Green Plains Reports Second Quarter 2018 Financial Results
Net loss attributable to the company of $1.0 million, or $(0.02) per diluted share
EBITDA of $41.8 million
Record quarter in food and ingredients segment of $19.0 million EBITDA
Portfolio optimization plan on track to significantly reduce or eliminate term debt with sale proceeds by the end of 2018
Green Plains Cattle Acquires Bartlett Cattle Company, Expanding cattle-feeding operations to 355,000 head
OMAHA, Neb., Aug. 01, 2018 (GLOBE NEWSWIRE) -- Green Plains Inc. (NASDAQ:GPRE) today announced financial results for the second quarter of 2018. Net loss attributable to the company was $1.0 million, or $(0.02) per diluted share, for the second quarter of 2018 compared to net loss of $16.4 million, or $(0.41) per diluted share, for the same period in 2017. Revenues were $986.8 million for the second quarter of 2018 compared with $886.3 million for the same period last year.

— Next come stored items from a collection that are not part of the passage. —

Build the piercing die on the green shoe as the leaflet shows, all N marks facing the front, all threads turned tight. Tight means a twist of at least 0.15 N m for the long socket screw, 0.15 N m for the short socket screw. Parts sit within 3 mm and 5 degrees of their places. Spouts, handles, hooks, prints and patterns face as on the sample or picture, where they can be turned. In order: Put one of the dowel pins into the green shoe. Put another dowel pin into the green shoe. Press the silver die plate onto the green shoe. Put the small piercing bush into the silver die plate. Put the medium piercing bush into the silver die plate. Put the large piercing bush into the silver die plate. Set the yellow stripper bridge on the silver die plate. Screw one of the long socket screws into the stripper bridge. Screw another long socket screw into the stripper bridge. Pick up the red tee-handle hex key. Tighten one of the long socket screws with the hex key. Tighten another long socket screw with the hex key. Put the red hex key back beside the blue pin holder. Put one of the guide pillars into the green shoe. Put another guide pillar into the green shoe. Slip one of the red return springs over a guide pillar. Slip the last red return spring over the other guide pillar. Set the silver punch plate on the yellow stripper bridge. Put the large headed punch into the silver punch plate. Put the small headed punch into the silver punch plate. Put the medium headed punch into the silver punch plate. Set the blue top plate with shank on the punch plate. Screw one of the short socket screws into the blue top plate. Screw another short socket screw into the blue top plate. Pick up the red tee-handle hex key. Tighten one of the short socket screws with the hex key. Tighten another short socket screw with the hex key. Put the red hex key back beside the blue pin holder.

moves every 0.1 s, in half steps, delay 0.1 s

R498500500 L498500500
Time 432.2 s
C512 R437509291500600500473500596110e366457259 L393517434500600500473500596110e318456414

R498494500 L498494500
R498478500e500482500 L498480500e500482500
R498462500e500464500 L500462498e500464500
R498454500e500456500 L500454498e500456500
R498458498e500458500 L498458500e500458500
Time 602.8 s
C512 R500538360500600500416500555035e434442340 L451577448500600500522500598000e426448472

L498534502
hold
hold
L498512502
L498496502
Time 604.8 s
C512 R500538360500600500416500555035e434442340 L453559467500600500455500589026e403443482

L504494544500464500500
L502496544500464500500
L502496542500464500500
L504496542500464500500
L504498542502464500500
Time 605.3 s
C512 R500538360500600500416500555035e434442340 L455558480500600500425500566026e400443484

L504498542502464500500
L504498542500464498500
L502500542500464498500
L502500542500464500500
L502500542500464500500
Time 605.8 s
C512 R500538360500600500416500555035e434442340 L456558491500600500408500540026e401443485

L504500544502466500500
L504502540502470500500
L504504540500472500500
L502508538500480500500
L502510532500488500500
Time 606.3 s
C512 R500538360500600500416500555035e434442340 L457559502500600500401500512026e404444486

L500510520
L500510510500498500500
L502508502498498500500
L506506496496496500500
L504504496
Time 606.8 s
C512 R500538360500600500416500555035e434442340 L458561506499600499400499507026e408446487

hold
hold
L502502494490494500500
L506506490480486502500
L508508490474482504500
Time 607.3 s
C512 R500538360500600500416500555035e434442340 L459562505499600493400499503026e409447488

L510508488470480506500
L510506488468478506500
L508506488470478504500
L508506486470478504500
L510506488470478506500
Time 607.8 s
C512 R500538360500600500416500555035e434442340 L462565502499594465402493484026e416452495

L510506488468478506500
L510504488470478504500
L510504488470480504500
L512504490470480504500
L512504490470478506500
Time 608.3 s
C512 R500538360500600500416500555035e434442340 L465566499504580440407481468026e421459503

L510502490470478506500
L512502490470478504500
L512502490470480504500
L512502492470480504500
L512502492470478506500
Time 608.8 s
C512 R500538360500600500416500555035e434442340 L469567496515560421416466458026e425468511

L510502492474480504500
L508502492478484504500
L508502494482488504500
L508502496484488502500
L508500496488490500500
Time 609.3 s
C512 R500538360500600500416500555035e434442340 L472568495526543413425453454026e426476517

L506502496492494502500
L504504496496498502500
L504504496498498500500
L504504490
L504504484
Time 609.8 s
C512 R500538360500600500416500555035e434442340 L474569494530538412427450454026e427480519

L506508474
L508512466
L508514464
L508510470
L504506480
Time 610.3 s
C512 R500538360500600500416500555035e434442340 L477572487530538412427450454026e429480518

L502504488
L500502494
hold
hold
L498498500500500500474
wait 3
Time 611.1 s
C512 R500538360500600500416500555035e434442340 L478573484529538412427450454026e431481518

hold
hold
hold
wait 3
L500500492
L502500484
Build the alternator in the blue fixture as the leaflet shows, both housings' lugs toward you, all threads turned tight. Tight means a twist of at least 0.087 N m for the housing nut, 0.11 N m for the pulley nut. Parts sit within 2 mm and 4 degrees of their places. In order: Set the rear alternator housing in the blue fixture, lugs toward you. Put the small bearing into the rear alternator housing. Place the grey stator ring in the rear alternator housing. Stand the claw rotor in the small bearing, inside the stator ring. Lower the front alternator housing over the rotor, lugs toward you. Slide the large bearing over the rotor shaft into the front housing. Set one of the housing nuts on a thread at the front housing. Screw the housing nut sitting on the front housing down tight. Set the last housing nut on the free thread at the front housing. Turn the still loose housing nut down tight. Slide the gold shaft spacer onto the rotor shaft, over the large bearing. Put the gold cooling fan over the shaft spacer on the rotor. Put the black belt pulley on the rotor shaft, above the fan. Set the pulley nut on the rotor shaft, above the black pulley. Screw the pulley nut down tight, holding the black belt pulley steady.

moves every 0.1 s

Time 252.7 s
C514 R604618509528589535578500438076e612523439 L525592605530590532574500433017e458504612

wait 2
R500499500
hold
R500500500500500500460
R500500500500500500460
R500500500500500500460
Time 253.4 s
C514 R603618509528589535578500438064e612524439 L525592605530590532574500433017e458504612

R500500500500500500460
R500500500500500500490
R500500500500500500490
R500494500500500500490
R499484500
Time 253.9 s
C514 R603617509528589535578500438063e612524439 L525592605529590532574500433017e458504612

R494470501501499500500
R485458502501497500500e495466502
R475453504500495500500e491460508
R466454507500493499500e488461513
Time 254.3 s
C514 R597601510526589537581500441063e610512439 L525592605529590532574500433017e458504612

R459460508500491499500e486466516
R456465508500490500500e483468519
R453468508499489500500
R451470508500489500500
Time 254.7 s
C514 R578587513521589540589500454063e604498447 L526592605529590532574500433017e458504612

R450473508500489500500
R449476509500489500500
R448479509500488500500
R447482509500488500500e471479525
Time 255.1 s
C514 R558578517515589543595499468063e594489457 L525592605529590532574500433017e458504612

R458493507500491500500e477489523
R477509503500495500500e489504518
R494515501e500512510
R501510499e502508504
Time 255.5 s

“Our second quarter had a solid financial performance from our non-ethanol businesses, led by a record quarter in our food and ingredients segment driven by performance in our cattle feeding operations and strong grain handling margins in our ag and energy services segment,” commented Todd Becker, president and chief executive officer. “We also experienced improvement in our ethanol production segment, generating a consolidated ethanol crush margin of $25.6 million, or approximately $0.09 per gallon.”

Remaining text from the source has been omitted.